Utilizing partial reconfiguration on FPGA can, in general, solve all the problems described in Section 5. However, some caveats apply. The size of the reconfigurable regions has to be predetermined and chosen wisely based on the expected user applications, since large regions waste unused FPGA area, whereas small regions introduce overhead when splitting functions into multiple small programs. Although a single reconfigurable region can be reprogrammed within a fraction of a ms, FPGA bitstream generation take minutes to hours to compile a function for a specific region. Additionally, the flexibility of FPGAs comes at a price of lower raw packet processing performance and fewer available Ethernet ports compared to dedicated switching ASICs.

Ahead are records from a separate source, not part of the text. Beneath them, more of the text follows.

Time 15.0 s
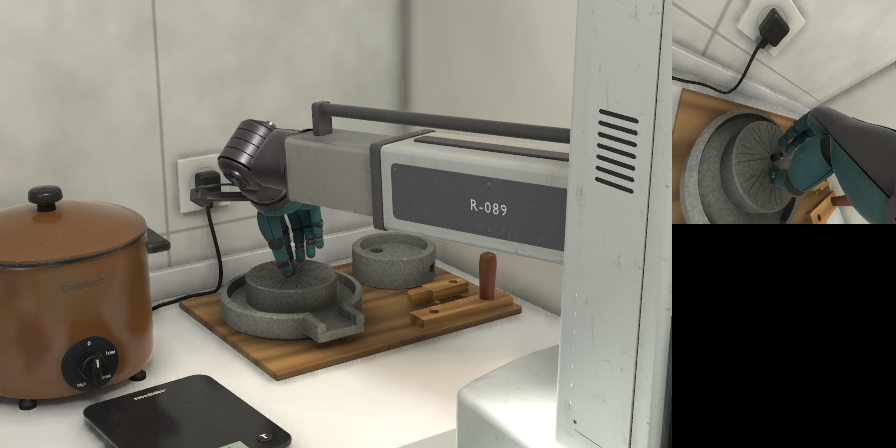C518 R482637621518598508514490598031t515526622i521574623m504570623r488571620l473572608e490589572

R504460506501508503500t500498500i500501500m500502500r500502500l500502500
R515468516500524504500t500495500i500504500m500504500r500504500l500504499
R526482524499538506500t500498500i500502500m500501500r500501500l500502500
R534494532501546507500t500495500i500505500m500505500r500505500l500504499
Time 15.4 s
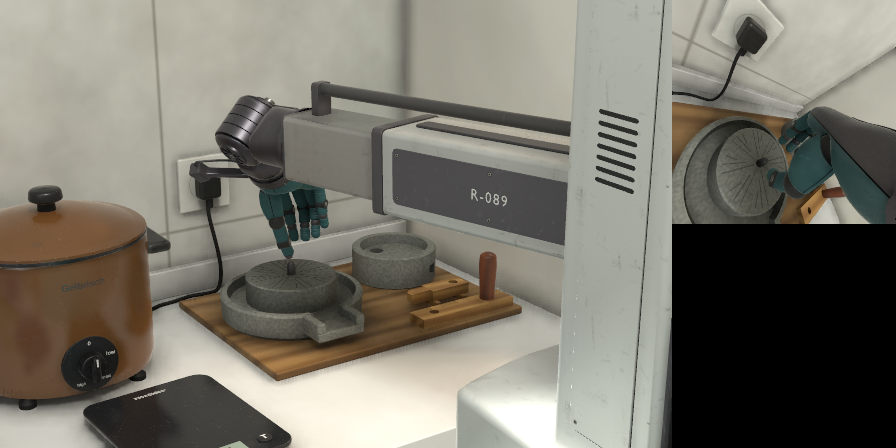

#### 6.3 An extension to current switching ASICs

Only minor modifications are necessary to make current switching ASICs hot-plugging enabled, since the biggest reconfigurable part of the ASIC, the table entries [6, 23], are already online reconfigurable. **Online reprogrammable pipeline.** The parser behavior, matchtable selection, actions, and the deparser are stored in the same kind of memory as the tables, namely TCAM and SRAM. Although TCAM and SRAM can easily be made online reconfigurable, it is important to avoid inconsistent states without interrupting packet processing.

The parser, as described by RMT [6], consists of TCAM that holds transitions of the parser state-machine. To remove a part of the parser during ongoing packet processing, the part must first be made unreachable by removing the transition that leads to the to be removed part. Once the part of the parser to be removed is no longer in use, all remaining entries can be removed. After the pipeline is drained of packets for a function, matches, actions, and match-table entries can also be removed. Similarly, when adding a function to the pipeline, all parts of this function should only be made reachable once they are fully configured. The use of a per entry valid-bit to allow for atomic insertion, deletion, and movement of TCAM entries is described in CoPTUA [40].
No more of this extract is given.